The cramped nightclubs and theaters that play host to funk star George Clinton these days can't accommodate the gigantic silver spaceship that was his signature stage prop in his heyday.
But the 59-year-old singer-composer keeps touring, typically on the road 200 nights a year. He says he needs the money to pay his lawyers.
With a court judgment against him, Clinton is on the verge of losing his claim to a fortune he hadn't foreseen--the millions of dollars generated by licensing his early contribution to pop music.
Along with James Brown, Clinton is considered one of the creators of a musical style that has inspired pop artists as varied as Prince and the Red Hot Chili Peppers. Infusing classic soul with synthesizers and exuberant bass lines, Clinton and his Parliament/Funkadelic ensemble produced music in the 1970s that integrated dance floors and offered messages of support to the era's antiwar and civil rights movements.
Funk, as Clinton says, became "the DNA of hip-hop," as rap artists began lifting snippets of his songs to form the musical background behind their rhymes. Rap has made Clinton perhaps the most-sampled artist on the planet--a lucrative distinction at a time black music is so popular that it's becoming a Wall Street commodity.

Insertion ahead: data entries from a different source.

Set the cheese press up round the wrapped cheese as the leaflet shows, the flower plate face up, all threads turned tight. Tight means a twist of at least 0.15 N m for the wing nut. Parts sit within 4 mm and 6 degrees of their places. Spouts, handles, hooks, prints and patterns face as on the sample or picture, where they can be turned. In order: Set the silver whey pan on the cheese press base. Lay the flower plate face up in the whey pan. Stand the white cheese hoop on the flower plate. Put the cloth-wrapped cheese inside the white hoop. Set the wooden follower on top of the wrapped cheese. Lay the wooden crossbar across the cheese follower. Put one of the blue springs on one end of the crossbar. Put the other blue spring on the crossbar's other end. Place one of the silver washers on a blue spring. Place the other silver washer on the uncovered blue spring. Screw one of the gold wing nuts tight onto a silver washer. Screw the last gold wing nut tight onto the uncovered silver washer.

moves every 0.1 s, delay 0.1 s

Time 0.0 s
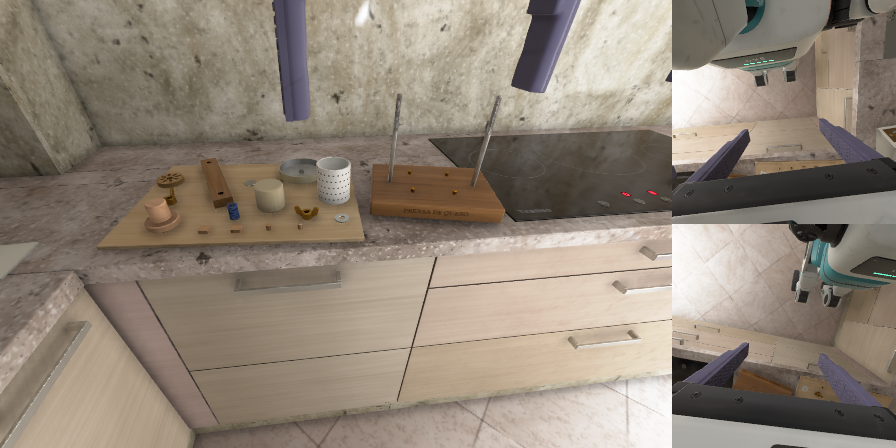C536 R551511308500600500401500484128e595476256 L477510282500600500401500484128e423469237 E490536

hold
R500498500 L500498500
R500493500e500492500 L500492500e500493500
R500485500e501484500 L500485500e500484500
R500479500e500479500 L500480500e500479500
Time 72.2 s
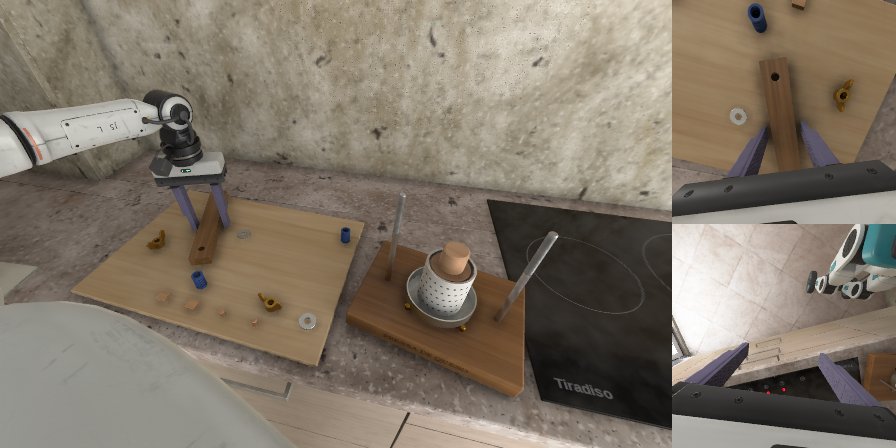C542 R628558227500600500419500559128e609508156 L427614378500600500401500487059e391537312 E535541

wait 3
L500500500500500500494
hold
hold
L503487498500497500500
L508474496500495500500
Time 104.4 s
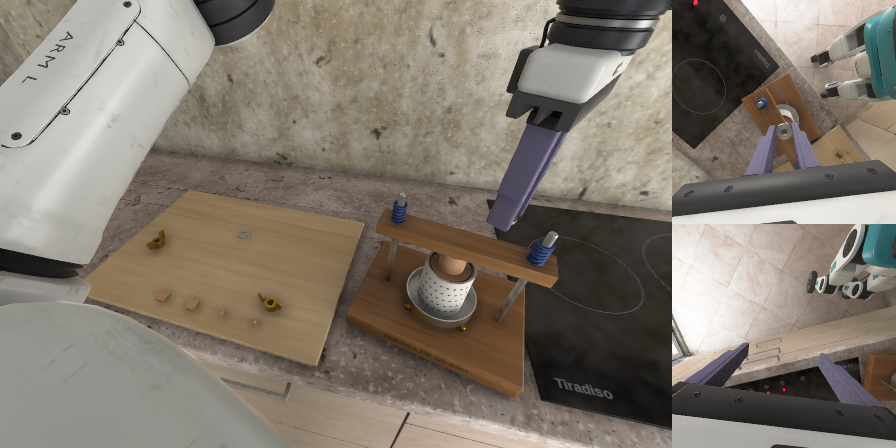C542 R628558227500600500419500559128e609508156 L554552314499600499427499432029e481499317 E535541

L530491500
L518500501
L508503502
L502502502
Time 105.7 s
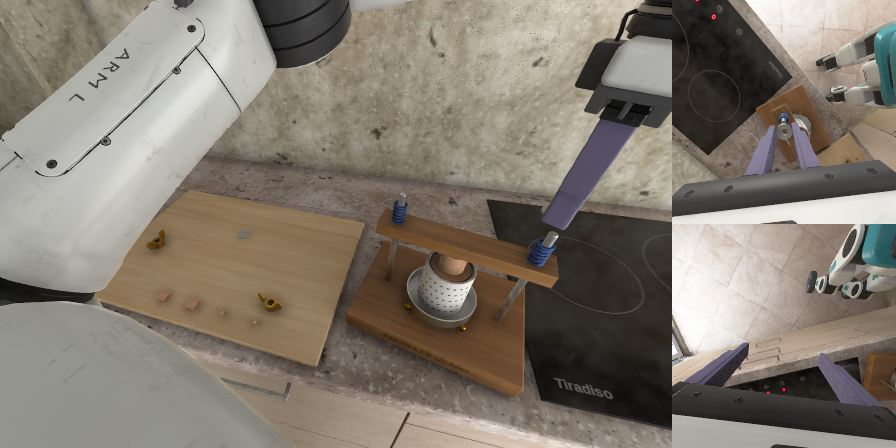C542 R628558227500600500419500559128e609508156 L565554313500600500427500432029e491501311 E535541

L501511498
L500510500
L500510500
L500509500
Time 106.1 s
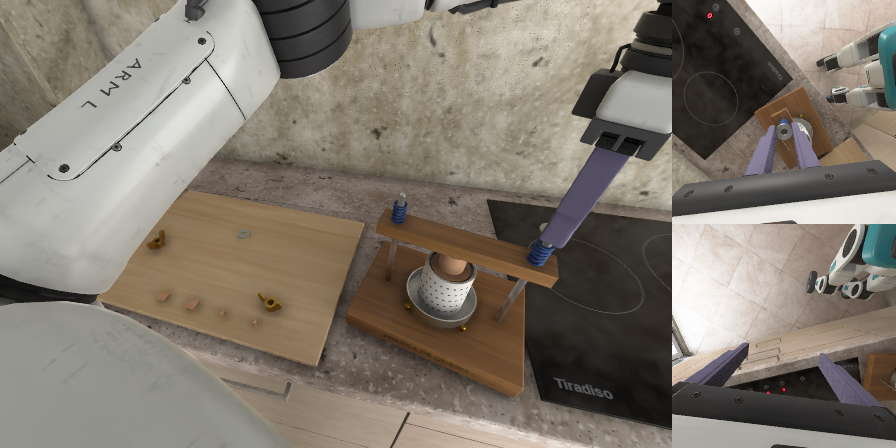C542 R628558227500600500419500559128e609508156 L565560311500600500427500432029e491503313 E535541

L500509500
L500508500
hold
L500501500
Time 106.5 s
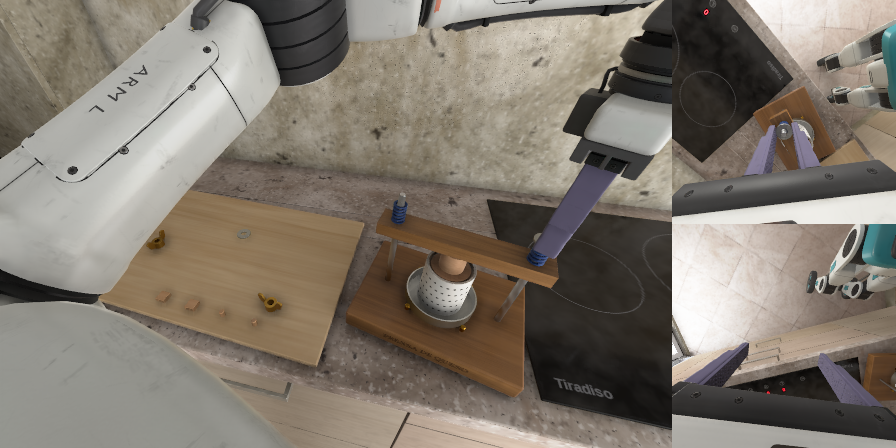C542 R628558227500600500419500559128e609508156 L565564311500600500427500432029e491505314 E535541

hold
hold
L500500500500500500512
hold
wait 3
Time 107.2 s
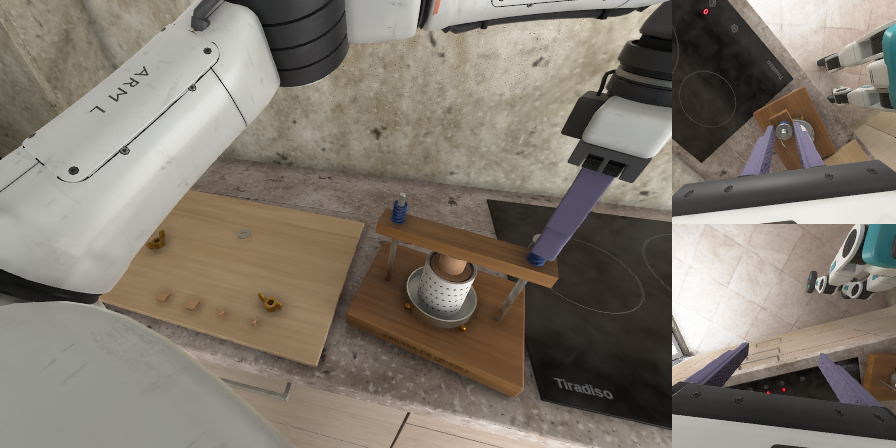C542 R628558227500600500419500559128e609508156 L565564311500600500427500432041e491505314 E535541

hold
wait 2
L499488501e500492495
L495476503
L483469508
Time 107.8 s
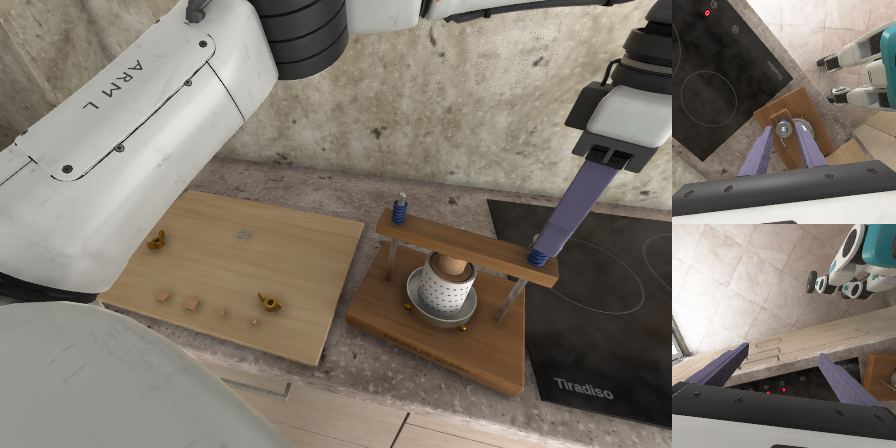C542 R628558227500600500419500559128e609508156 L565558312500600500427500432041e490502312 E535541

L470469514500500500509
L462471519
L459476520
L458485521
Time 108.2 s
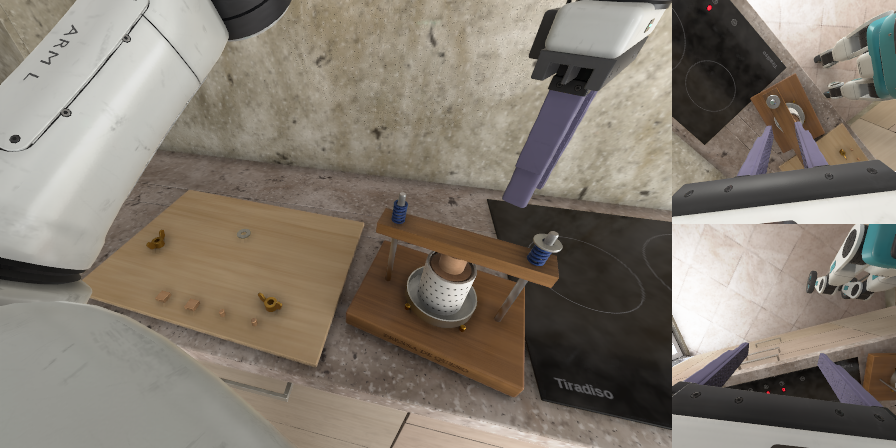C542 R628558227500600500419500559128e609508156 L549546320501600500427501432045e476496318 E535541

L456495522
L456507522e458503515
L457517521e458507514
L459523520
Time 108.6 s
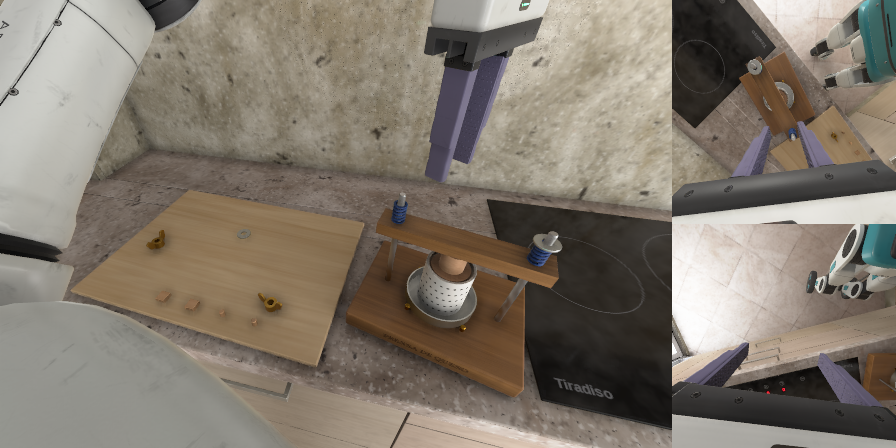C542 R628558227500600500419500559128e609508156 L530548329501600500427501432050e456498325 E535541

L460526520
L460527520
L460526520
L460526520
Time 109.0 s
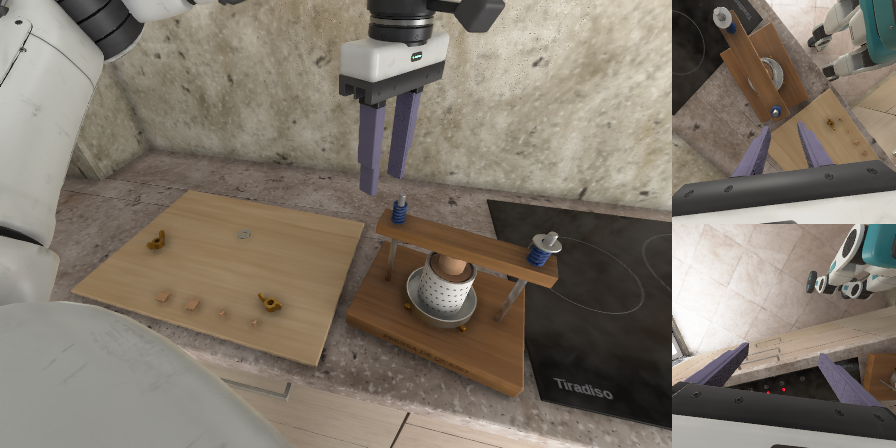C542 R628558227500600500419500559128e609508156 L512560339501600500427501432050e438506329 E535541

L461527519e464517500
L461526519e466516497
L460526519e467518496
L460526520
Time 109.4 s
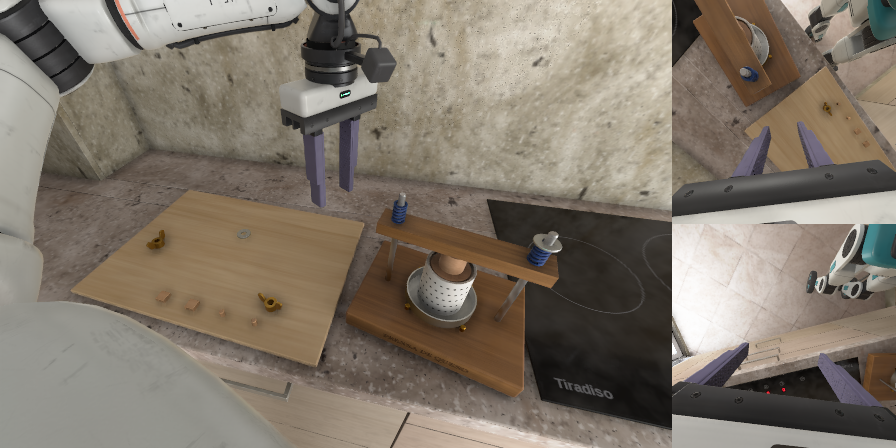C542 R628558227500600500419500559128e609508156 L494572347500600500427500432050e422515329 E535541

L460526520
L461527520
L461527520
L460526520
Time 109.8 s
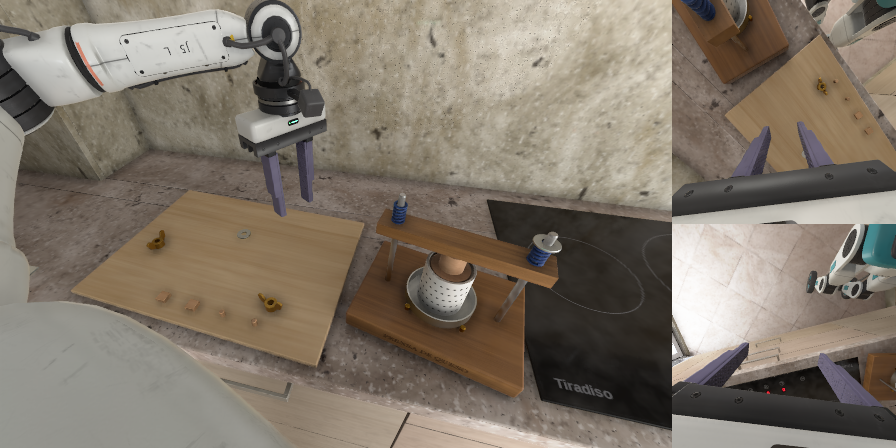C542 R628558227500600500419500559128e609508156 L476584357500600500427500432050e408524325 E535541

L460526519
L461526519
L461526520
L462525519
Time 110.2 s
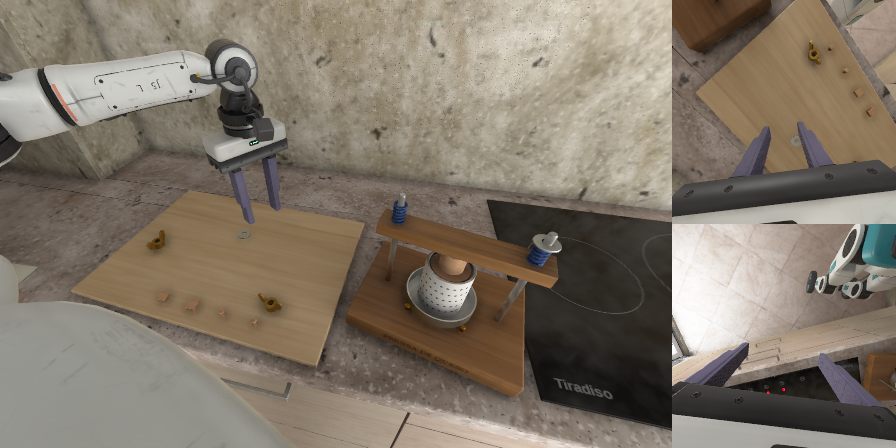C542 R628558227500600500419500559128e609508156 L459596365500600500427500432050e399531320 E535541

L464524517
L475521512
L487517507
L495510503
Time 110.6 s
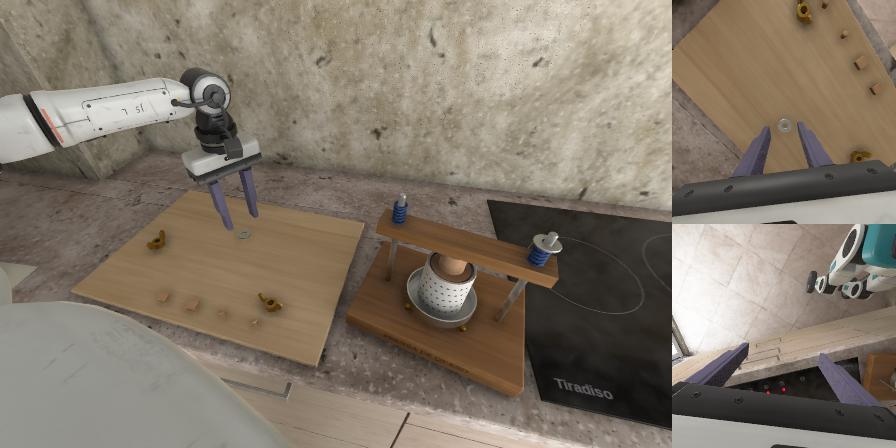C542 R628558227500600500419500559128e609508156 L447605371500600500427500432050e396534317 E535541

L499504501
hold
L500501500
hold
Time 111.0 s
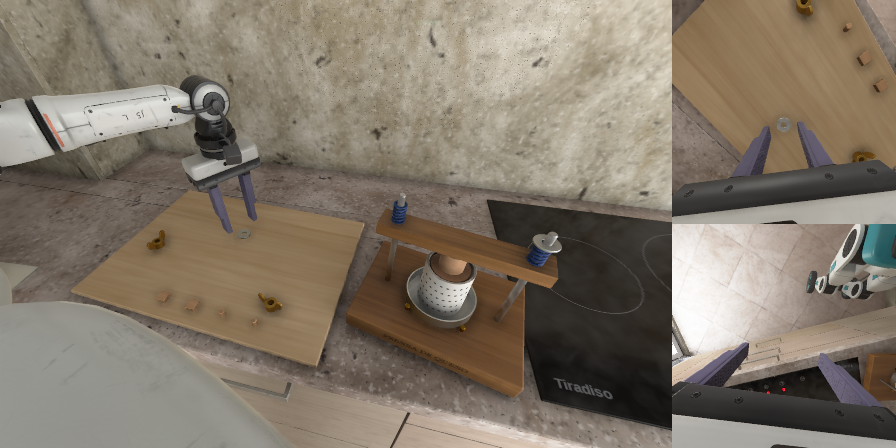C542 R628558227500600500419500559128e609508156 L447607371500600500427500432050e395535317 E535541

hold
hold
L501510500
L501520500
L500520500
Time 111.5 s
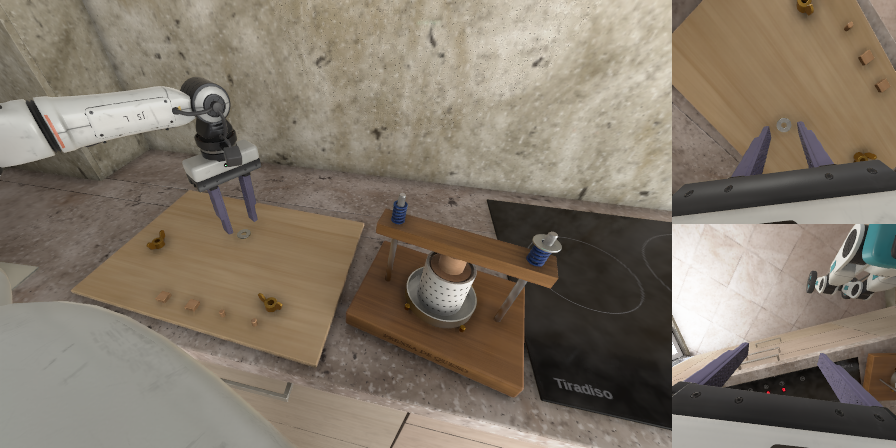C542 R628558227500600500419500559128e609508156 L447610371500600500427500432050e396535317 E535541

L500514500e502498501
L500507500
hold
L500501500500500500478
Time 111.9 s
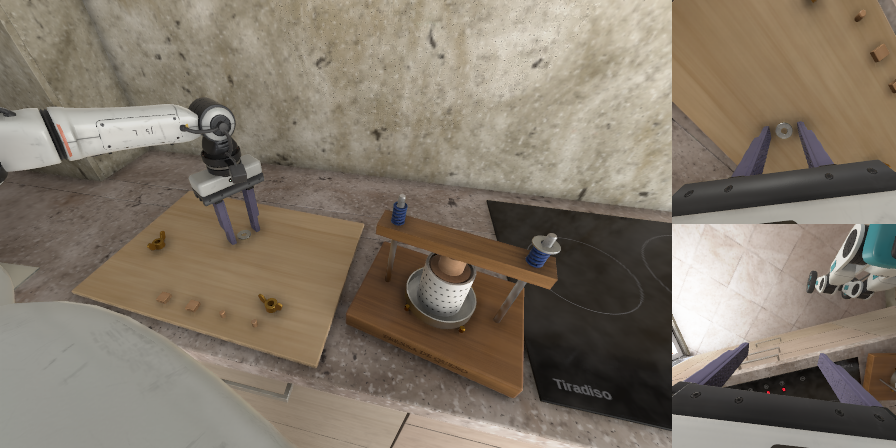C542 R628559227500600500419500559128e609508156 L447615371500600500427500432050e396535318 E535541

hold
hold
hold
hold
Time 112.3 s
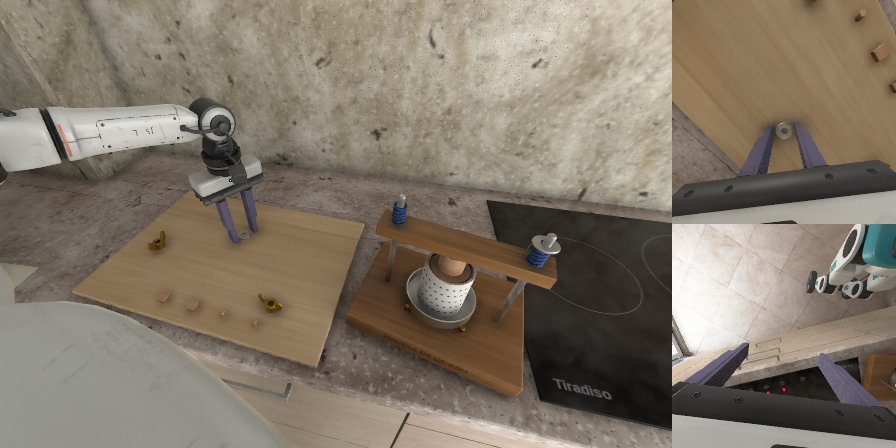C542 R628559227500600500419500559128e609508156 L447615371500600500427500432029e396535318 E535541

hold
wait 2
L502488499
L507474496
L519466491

The Isley Brothers, who have had more than 410 requests for permission to sample their catalog, last year closed an estimated $15-million deal to issue bonds backed by their future royalties.
Sampling also has generated new fortunes for such acts as the late Curtis Mayfield and writer-producers Nile Rodgers and the late Bernard Edwards. And it has provided a new source of cash for the publishing divisions of the major record conglomerates.
Record executives speculate that Clinton's songs should have generated the record industry's biggest sampling fortune. Use of his work in hundreds of rap and R&B songs since the late '80s easily could have meant $10 million for him, they say, if every performer who lifted a piece of his songs had paid and if the catalog had generated money at the same rate as those of other heavily-sampled artists. Lawyers dueling over the songs say the true figure could hit $20 million or more.
But Bridgeport Music, the Detroit company that administers licensing of the songs, says it doesn't owe Clinton a nickel. And the company said there isn't that much money to fight over--Bridgeport said it has collected only about $4 million for Clinton songs, including recent court settlements, because record labels have copied snippets without paying. Label executives, in turn, say their artists often don't inform them when they've borrowed from other works.